Cass. pen. Sez. V, Sent., (ud. 19-11-2010) 26-01-2011, n. 2779 Bancarotta fraudolenta

Sentenza scelta dal dott. Domenico Cirasole direttore del sito giuridico http://www.gadit.it/

Svolgimento del processo – Motivi della decisione

Propongono ricorso per cassazione:

– A.R.;

– A.N.;

– A.M.G.;

– Al.Ra.;

– R.C.;

– S.M.;

avverso la sentenza della Corte di appello di Caltanissetta in data 28 luglio 2009;

con la quale, per quello che qui interessa, è stata ribadita la affermazione di responsabilità formulata in primo grado (sentenza del 2008) in ordine ai seguenti reati rispettivamente ascritti:

– per A.R.: capi A) ( L. n. 356 del 1992, art. 12 quinques, ossia concorso nella intestazione fittizia a N. e M. G. della srl Alabiso Trasporti, fatto commesso dal (OMISSIS); E) bancarotta fraudolenta documentale e patrimoniale impropria, nella qualità di amministratore di fatto della srl Ecotrans Industria dichiarata fallita il (OMISSIS);

F) stessa condotta di cui al capo che precede, con riferimento alla srl Ala Trasporti srl, dichiarata fallita il (OMISSIS);

– per A.N., A.M.G.: capo A) (concorso nel reato sopra menzionato); capi E) ed F) (concorso nelle condotte di bancarotta fraudolenta sopra menzionate);

– per S.M., capi A), (concorso nella fattispecie sopra descritta, nella qualità di amministratore pro – tempore della srl Alabiso Trasporti);

– per R. e Al.Ra.: capo A)(concorso nel reato, nella qualità di cessionari di quote della srl Alabiso Trasporti srl, fatto del 18 agosto 2002).

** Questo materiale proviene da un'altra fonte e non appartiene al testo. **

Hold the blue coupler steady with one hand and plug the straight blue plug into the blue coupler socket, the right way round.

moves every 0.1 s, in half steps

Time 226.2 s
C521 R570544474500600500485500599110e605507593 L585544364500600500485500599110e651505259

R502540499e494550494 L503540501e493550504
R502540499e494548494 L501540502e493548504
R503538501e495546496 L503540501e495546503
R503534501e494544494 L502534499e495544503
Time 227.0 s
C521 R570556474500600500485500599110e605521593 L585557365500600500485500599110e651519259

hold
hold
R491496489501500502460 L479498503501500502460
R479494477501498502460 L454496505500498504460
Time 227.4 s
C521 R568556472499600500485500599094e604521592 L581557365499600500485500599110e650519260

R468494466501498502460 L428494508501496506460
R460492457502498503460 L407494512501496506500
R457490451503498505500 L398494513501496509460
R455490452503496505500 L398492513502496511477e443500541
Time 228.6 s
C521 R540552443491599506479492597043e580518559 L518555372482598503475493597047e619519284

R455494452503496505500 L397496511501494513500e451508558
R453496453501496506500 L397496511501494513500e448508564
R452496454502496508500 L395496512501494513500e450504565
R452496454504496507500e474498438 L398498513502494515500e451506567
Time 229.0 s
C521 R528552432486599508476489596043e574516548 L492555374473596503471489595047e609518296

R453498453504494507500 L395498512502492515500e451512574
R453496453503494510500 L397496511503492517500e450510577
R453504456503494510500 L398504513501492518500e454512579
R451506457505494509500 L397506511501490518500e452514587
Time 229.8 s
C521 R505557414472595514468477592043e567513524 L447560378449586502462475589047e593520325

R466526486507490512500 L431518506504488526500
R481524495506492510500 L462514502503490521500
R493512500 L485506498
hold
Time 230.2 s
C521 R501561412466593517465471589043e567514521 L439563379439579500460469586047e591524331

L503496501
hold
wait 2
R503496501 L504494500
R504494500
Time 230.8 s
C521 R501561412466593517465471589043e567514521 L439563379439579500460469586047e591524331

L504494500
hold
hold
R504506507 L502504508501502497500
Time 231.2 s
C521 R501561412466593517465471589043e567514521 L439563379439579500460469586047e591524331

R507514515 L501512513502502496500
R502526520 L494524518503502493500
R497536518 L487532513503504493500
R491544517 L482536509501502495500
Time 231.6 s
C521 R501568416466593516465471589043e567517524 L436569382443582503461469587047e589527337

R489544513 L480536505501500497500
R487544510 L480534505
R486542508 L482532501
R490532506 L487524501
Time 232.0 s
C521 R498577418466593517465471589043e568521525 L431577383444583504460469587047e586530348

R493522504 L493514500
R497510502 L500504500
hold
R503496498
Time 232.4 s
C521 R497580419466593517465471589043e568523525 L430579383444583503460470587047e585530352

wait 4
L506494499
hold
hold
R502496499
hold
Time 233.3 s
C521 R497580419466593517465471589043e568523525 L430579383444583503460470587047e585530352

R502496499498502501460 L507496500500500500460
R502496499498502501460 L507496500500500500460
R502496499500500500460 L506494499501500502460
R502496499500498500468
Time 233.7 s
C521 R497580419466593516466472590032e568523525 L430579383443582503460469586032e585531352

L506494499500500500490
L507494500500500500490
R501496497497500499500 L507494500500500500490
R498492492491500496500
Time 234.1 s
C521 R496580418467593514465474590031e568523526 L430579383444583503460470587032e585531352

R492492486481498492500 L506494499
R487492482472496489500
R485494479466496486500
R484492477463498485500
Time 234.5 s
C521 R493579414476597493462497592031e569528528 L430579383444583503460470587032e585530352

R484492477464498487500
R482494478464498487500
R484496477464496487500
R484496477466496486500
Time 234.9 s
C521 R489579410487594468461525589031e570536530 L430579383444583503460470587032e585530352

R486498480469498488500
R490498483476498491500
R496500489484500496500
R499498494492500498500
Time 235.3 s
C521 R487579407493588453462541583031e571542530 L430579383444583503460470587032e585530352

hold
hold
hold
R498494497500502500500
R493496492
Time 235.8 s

In ordine ai reati contestati ai capi C) e D) a A.N., A.M.G. e S.M. (capo C) (intestazione fittizia della soc Ecotrans Industria srl, di fatto appartenente a A.R., giudicato separatamente, fatti commessi dal novembre 1999 al luglio 2000); capo P) (stessa condotta di intestazione fittizia relativa alla srl Ala Trasporti, di fatto appartenente ad A.R., giudicato separatamente, fatti commessi dal luglio 1994 al giugno 2000)) la Corte di merito dichiarava la prescrizione.

Riduceva la pena a tutti gli imputati, in particolare calcolandola per A.R. in continuazione con altre condanne riportate nel 2005 e 2006.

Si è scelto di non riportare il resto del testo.